As we continue to prosecute the war on terror, it should be a central tenet of the U.S. policy to do everything at our disposal to make nuclear weapons less desirable, less available, and less likely to be used. This does just the opposite.

This administration appears to be looking for new ways to use our nuclear advantage, to restructure our force so nuclear weapons are more "usable.'' That sends a very troubling message to others who might also aspire to obtain or use nuclear weapons.

Let me just quote a Pentagon spokesperson in saying this: "This administration is fashioning a more diverse set of options for deterring the threat of weapons of mass destruction. That is why the administration is pursuing advanced conventional forces and improved intelligence capabilities. A combination of offensive and defensive and nuclear and nonnuclear capabilities is essential to meet the deterrence requirements of the 21st century."

I profoundly disagree. If the most potent conventional military on Earth cannot meet the challenges without new nuclear weapons, it is a tragedy indeed. The administration's own nuclear posture review, released in January of 2002, did not focus solely on the role of nuclear weapons for deterrence. It stressed the importance of actually being prepared to use nuclear weapons. In fact, the review noted we must now plan to possibly use them against a wider range of countries.

To that end, I would like to put into the record a New York Times article by Michael R. Gordon, dated March 9. I ask unanimous consent that it be printed in the Record following my comments.

Mr. President, in addition, the nuclear posture review said we need to develop new types of weapons so we can use them in a wider variety of circumstances and against a wider range of targets, such as hard and deeply buried targets, or to defeat chemical and biological weapons. Even the New York Times suggests we would even consider a first strike against a nonnuclear country if that country possessed biological or chemical weapons.

It seems clear that this administration is no longer focused solely on the role of nuclear weapons for deterrence. Rather, the new triad proposed by the administration has grouped nuclear and conventional weapons together on a continuum, believing each has an equal role on the battlefield.

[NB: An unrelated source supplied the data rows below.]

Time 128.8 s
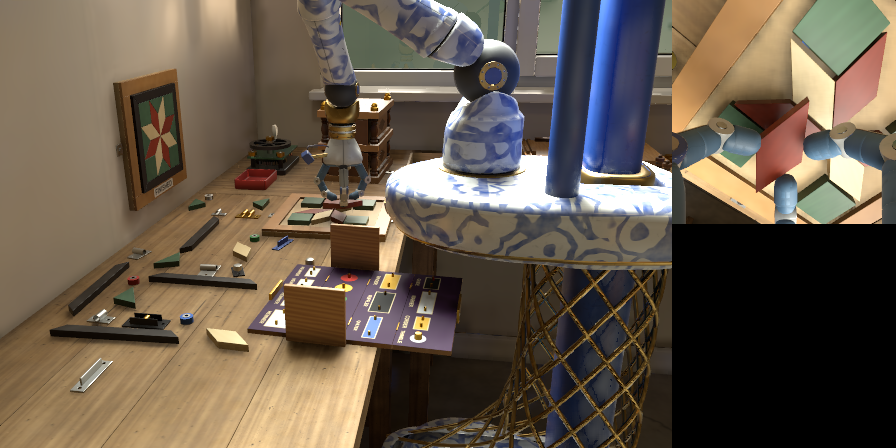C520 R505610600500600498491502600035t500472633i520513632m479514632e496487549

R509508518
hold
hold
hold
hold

During the cold war, the nuclear triad consisted of air, land, and sea nuclear forces--bombers, ALBMs, ICBMs and SLBMs. The new triad consists of offensive strike forces, missile defense--which has yet, incidentally, been shown to work--and a responsive infrastructure to support the forces. Strategic nuclear forces are combined dangerously, in my view, with conventional strike capabilities in the offensive leg of the new triad.

This new triad represents a radical departure from the idea that our strategic nuclear forces are primarily intended for deterrence, not for offense as the new triad proposes.

In a few months, after issuing the Nuclear Posture Review, President Bush signed National Security Presidential Directive 17 indicating the United States might use nuclear weapons to respond to a chemical or biological attack. I find the Nuclear Posture Review and NSPD-17 deeply disturbing.

Some have maintained we don't need to concern ourselves too much with these documents because they are merely intellectual exercises. In fact, at a hearing of the Defense Appropriations Subcommittee in May, I asked Secretary Rumsfeld about where the administration was going on these issues. He responded, in essence, that there was nothing to be concerned about because current research to develop nuclear weapons is just a study. But the fact is, the administration has begun to take concrete steps toward developing new classes of nuclear weapons. In fact, the administration's statement of policy for the fiscal year 2004 Defense authorization bill may well have been more honest than intended. This is the statement of administration policy:

"The administration appreciates the Senate Armed Services Committee's continued support of our national defense and support for critical research and development for low-yield nuclear weapons."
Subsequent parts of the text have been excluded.